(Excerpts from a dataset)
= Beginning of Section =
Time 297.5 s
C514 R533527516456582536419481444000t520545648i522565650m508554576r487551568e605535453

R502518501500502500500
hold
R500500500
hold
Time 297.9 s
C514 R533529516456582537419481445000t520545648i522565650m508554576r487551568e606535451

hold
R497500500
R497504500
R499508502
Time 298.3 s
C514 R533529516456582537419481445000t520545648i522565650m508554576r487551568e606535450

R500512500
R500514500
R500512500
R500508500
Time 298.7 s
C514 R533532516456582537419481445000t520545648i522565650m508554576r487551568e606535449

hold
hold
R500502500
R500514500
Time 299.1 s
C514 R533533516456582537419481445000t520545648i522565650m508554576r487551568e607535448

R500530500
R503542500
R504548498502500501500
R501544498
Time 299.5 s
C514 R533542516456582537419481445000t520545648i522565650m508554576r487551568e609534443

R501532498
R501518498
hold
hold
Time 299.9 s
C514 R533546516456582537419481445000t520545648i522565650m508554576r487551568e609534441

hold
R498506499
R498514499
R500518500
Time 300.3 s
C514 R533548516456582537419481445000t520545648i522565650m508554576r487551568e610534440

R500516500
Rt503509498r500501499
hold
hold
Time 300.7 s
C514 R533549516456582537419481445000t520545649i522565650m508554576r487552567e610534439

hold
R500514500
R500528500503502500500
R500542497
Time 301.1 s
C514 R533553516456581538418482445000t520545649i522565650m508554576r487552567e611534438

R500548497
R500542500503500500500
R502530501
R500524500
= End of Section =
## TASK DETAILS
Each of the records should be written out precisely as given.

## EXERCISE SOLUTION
Time 297.5 s
C514 R533527516456582536419481444000t520545648i522565650m508554576r487551568e605535453

R502518501500502500500
hold
R500500500
hold
Time 297.9 s
C514 R533529516456582537419481445000t520545648i522565650m508554576r487551568e606535451

hold
R497500500
R497504500
R499508502
Time 298.3 s
C514 R533529516456582537419481445000t520545648i522565650m508554576r487551568e606535450

R500512500
R500514500
R500512500
R500508500
Time 298.7 s
C514 R533532516456582537419481445000t520545648i522565650m508554576r487551568e606535449

hold
hold
R500502500
R500514500
Time 299.1 s
C514 R533533516456582537419481445000t520545648i522565650m508554576r487551568e607535448

R500530500
R503542500
R504548498502500501500
R501544498
Time 299.5 s
C514 R533542516456582537419481445000t520545648i522565650m508554576r487551568e609534443

R501532498
R501518498
hold
hold
Time 299.9 s
C514 R533546516456582537419481445000t520545648i522565650m508554576r487551568e609534441

hold
R498506499
R498514499
R500518500
Time 300.3 s
C514 R533548516456582537419481445000t520545648i522565650m508554576r487551568e610534440

R500516500
Rt503509498r500501499
hold
hold
Time 300.7 s
C514 R533549516456582537419481445000t520545649i522565650m508554576r487552567e610534439

hold
R500514500
R500528500503502500500
R500542497
Time 301.1 s
C514 R533553516456581538418482445000t520545649i522565650m508554576r487552567e611534438

R500548497
R500542500503500500500
R502530501
R500524500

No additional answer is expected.